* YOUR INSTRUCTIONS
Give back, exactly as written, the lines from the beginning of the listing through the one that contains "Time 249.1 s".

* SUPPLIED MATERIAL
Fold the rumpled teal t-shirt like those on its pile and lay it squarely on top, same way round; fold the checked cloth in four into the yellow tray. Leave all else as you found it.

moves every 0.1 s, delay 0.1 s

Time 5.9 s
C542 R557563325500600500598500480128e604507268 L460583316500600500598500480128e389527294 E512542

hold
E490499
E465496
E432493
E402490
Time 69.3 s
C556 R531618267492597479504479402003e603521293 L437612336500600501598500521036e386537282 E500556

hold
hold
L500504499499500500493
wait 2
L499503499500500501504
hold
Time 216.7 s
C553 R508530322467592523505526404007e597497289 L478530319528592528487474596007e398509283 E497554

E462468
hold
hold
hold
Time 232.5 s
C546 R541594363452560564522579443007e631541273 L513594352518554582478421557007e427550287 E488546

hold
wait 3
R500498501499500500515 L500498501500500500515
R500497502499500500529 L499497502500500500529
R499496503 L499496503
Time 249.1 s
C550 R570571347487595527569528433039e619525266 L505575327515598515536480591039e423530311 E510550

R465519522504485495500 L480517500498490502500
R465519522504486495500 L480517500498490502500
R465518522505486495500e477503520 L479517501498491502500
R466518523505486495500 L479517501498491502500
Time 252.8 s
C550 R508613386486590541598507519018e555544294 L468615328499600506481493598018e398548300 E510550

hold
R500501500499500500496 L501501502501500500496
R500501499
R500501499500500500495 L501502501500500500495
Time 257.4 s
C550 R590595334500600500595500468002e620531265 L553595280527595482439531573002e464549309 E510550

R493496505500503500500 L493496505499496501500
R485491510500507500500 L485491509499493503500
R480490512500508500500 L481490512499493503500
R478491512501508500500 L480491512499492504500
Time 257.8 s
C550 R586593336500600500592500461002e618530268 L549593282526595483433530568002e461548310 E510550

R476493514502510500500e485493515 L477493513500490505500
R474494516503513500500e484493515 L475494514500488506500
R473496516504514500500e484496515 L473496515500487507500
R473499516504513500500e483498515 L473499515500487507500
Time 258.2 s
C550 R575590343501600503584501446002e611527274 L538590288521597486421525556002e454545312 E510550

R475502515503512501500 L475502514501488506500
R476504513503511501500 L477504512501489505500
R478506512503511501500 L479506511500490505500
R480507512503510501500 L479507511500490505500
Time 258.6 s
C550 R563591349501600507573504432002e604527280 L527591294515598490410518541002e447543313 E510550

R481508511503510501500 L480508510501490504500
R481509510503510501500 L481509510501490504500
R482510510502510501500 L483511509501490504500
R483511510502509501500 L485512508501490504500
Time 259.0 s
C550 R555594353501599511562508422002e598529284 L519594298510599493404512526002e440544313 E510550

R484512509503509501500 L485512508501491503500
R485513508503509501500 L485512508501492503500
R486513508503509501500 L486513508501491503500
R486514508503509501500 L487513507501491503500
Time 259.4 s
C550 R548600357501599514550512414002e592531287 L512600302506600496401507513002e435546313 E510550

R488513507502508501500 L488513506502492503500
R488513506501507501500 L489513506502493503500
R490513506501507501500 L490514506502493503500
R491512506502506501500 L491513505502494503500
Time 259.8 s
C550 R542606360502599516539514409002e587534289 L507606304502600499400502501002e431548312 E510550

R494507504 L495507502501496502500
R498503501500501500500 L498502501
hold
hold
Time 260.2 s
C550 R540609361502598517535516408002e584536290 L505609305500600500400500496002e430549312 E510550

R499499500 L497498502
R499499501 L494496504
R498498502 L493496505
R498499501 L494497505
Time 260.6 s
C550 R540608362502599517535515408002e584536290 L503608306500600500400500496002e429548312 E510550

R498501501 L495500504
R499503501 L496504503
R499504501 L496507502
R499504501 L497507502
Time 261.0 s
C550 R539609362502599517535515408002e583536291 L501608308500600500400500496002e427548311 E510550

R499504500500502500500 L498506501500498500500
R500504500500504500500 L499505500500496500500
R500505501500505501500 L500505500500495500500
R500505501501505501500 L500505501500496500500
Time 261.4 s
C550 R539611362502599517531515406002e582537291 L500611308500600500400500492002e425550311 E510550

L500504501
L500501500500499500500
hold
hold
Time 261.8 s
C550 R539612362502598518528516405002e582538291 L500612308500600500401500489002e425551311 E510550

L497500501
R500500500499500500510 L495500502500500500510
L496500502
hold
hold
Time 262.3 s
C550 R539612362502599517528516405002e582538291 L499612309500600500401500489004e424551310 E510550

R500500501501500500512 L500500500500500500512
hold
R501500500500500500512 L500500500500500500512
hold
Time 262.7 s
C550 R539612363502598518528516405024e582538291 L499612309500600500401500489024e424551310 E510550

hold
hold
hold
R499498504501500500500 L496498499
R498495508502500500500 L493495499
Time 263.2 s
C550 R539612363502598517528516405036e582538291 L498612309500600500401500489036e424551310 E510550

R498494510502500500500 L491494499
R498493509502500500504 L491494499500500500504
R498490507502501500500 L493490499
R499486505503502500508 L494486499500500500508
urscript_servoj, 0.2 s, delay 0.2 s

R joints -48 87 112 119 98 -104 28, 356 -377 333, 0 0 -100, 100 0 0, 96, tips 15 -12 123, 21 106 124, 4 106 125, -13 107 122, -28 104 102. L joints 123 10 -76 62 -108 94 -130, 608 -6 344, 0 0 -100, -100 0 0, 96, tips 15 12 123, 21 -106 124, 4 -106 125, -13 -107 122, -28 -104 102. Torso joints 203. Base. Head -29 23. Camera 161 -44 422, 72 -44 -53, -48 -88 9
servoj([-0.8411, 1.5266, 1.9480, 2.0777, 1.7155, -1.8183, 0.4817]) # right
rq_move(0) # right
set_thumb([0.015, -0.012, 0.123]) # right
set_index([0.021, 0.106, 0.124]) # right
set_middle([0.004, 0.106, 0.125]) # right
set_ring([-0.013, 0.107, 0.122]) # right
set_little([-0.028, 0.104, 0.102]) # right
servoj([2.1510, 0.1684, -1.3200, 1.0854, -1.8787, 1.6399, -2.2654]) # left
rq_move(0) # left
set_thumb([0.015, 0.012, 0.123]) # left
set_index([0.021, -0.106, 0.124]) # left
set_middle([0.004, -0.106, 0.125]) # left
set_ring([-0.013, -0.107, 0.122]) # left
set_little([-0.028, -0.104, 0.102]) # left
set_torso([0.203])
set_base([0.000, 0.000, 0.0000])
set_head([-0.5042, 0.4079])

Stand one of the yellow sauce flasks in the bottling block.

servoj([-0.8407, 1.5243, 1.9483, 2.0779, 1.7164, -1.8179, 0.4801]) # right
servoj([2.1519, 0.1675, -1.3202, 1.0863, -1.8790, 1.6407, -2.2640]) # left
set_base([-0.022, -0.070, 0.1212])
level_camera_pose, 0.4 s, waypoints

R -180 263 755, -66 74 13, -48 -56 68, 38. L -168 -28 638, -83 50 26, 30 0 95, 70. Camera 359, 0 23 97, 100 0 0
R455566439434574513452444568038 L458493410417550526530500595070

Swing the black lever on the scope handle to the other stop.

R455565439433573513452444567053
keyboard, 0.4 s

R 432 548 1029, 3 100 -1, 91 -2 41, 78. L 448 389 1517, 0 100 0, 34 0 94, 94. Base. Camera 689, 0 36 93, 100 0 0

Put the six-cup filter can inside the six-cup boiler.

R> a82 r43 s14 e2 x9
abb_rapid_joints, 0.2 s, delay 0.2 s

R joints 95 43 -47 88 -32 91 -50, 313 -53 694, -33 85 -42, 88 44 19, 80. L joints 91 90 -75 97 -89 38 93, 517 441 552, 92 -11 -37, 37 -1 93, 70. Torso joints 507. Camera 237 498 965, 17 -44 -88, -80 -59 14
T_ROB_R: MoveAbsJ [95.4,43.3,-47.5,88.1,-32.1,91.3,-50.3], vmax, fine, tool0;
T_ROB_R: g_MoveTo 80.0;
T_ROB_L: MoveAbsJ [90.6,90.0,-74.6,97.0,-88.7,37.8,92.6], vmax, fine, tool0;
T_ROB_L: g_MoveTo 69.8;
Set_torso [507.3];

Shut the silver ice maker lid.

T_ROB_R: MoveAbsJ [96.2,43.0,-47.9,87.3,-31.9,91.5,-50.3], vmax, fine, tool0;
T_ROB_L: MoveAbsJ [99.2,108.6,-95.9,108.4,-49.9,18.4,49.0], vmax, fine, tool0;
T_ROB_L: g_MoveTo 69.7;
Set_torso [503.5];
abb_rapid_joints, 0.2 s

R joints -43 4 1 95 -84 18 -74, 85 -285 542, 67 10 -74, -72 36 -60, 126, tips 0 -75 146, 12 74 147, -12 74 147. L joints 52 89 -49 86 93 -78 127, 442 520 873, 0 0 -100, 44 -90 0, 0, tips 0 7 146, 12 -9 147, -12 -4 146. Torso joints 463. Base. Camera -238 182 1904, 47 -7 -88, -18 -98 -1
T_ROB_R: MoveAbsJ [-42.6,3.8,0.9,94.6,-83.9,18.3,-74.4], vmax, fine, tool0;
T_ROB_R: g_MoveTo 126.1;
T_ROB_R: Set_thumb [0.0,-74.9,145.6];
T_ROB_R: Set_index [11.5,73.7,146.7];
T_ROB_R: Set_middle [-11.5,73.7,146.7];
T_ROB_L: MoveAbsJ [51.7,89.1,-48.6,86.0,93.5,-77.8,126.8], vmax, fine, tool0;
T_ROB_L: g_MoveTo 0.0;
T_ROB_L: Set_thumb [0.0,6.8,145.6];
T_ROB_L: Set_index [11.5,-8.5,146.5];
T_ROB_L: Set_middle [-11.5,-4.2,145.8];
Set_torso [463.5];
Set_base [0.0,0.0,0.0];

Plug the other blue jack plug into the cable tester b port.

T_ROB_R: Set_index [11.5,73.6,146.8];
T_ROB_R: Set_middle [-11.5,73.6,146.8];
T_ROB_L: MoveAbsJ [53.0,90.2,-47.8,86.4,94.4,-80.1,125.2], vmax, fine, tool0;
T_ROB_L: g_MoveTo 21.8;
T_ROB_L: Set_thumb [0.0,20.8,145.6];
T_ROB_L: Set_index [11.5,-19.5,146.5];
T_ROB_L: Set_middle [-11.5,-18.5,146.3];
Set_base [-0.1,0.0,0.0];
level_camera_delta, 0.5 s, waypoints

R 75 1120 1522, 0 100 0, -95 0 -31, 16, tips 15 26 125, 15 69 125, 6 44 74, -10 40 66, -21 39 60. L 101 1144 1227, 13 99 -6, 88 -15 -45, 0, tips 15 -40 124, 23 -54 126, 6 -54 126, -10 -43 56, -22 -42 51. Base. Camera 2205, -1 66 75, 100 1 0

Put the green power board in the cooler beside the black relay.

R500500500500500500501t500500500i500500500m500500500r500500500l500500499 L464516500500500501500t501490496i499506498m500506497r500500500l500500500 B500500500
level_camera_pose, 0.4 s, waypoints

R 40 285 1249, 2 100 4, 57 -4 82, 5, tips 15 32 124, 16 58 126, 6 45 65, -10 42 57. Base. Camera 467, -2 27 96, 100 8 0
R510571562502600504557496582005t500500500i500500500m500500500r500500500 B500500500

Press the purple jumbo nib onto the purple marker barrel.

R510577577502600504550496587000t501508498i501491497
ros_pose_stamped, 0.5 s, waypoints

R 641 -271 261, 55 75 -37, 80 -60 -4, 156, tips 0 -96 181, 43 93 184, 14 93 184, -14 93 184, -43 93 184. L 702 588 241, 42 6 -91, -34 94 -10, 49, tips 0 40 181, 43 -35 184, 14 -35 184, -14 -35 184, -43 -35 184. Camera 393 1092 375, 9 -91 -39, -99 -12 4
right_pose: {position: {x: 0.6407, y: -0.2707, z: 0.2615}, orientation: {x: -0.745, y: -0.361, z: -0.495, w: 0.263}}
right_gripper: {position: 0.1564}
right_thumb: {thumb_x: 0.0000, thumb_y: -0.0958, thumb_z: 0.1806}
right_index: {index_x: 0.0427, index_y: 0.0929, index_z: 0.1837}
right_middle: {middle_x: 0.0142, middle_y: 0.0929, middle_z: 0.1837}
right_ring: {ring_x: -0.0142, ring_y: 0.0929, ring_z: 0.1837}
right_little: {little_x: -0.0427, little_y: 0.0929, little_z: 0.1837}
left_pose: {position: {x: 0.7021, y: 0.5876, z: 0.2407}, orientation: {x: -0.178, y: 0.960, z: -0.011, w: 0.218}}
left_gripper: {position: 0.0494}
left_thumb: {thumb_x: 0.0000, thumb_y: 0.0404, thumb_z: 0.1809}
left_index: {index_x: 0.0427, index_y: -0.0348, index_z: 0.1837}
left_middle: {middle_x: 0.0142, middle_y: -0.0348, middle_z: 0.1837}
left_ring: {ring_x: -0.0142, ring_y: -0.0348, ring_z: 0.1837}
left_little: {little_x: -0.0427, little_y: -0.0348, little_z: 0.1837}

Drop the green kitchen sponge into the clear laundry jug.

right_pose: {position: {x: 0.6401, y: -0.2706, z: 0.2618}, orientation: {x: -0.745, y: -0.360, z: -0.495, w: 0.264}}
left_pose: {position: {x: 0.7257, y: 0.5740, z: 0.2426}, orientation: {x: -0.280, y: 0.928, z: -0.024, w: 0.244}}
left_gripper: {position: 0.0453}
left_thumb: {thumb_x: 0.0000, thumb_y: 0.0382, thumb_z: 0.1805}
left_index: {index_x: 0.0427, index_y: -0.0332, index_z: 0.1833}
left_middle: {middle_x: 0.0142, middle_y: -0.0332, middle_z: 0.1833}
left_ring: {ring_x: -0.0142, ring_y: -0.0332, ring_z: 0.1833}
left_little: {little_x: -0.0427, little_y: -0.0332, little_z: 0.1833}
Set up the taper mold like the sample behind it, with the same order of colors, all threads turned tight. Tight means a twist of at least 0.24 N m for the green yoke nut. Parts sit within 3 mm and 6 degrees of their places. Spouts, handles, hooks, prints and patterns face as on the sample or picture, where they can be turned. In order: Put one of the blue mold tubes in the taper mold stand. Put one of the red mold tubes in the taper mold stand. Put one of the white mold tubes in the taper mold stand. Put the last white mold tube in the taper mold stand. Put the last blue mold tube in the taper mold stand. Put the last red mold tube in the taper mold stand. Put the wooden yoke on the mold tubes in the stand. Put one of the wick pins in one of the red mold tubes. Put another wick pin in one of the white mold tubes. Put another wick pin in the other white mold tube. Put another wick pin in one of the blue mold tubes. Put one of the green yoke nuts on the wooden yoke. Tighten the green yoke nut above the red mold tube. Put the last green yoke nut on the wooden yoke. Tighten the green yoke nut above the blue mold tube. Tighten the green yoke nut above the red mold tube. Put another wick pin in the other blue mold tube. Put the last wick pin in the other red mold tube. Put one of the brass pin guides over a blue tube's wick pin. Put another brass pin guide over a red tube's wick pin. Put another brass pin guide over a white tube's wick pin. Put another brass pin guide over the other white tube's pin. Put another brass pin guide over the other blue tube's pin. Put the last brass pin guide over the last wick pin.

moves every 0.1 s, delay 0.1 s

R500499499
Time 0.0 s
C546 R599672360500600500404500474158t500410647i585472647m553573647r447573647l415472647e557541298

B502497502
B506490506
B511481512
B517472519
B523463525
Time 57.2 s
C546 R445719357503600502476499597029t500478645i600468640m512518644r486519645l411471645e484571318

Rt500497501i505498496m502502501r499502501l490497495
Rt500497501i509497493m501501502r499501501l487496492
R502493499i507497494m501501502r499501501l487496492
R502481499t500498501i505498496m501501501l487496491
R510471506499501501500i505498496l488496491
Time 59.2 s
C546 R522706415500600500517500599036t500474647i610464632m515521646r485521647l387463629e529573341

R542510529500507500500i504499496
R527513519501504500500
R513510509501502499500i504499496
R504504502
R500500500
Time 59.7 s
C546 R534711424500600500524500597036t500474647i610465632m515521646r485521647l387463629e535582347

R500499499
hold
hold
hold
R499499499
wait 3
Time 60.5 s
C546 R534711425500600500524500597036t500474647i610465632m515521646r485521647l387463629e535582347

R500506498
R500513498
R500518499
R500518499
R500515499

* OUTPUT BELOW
Fold the rumpled teal t-shirt like those on its pile and lay it squarely on top, same way round; fold the checked cloth in four into the yellow tray. Leave all else as you found it.

moves every 0.1 s, delay 0.1 s

Time 5.9 s
C542 R557563325500600500598500480128e604507268 L460583316500600500598500480128e389527294 E512542

hold
E490499
E465496
E432493
E402490
Time 69.3 s
C556 R531618267492597479504479402003e603521293 L437612336500600501598500521036e386537282 E500556

hold
hold
L500504499499500500493
wait 2
L499503499500500501504
hold
Time 216.7 s
C553 R508530322467592523505526404007e597497289 L478530319528592528487474596007e398509283 E497554

E462468
hold
hold
hold
Time 232.5 s
C546 R541594363452560564522579443007e631541273 L513594352518554582478421557007e427550287 E488546

hold
wait 3
R500498501499500500515 L500498501500500500515
R500497502499500500529 L499497502500500500529
R499496503 L499496503
Time 249.1 s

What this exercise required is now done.